Re-thinking “the different perspectives that can be used when

Re-thinking “the different perspectives that can be used when eliciting preferences in health”
Presenter: Aki Tsuchiya
st
Date: 21 July 2015
Abstract: The 2003 Health Economics paper by Dolan, Olsen, Menzel and Richardson on “An inquiry
into the different perspectives that can be used when eliciting preferences in health” presents a
conceptual framework of six perspectives along two axes: preferences (personal, social, and socially
inclusive personal) and context (ex ante and ex post).
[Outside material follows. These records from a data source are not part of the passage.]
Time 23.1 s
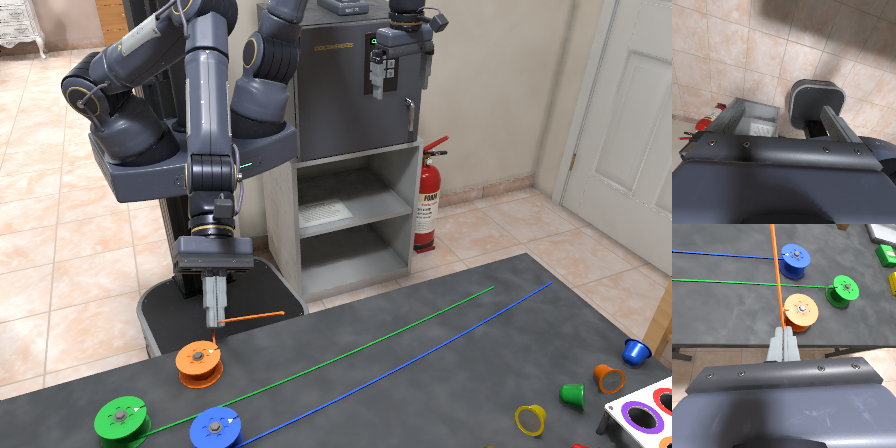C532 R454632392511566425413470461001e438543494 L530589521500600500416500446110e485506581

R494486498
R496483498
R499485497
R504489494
The paper has been particularly influential in
setting the scene for empirical work on social value judgements, which typically aim to elicit a social
preference. The objective of our paper is to re-think this framework. Building on examples from
monetary valuations, health state valuations and social value judgements, we offer two ways in which
the framework can be improved substantially. First, along the preference axis, the major shortcoming
of the framework is that it is incomplete. The framework defines the move from the personal to the
social perspective in terms of who it is that becomes ill, leaving aside the consideration of who it is
that bears the cost of the alternative. We argue that there are two different types of social
preferences that should be distinguished from each other: one on non-use values, and the other on
social value judgements. Second, along the context axis, the operationalisation of the ex ante context
is based on the introduction of risk. We show that an ex ante context can be constructed as
equivalent variation, with no reference to risk. Risk (and inequality) can then be introduced
separately. We propose an alternative framework.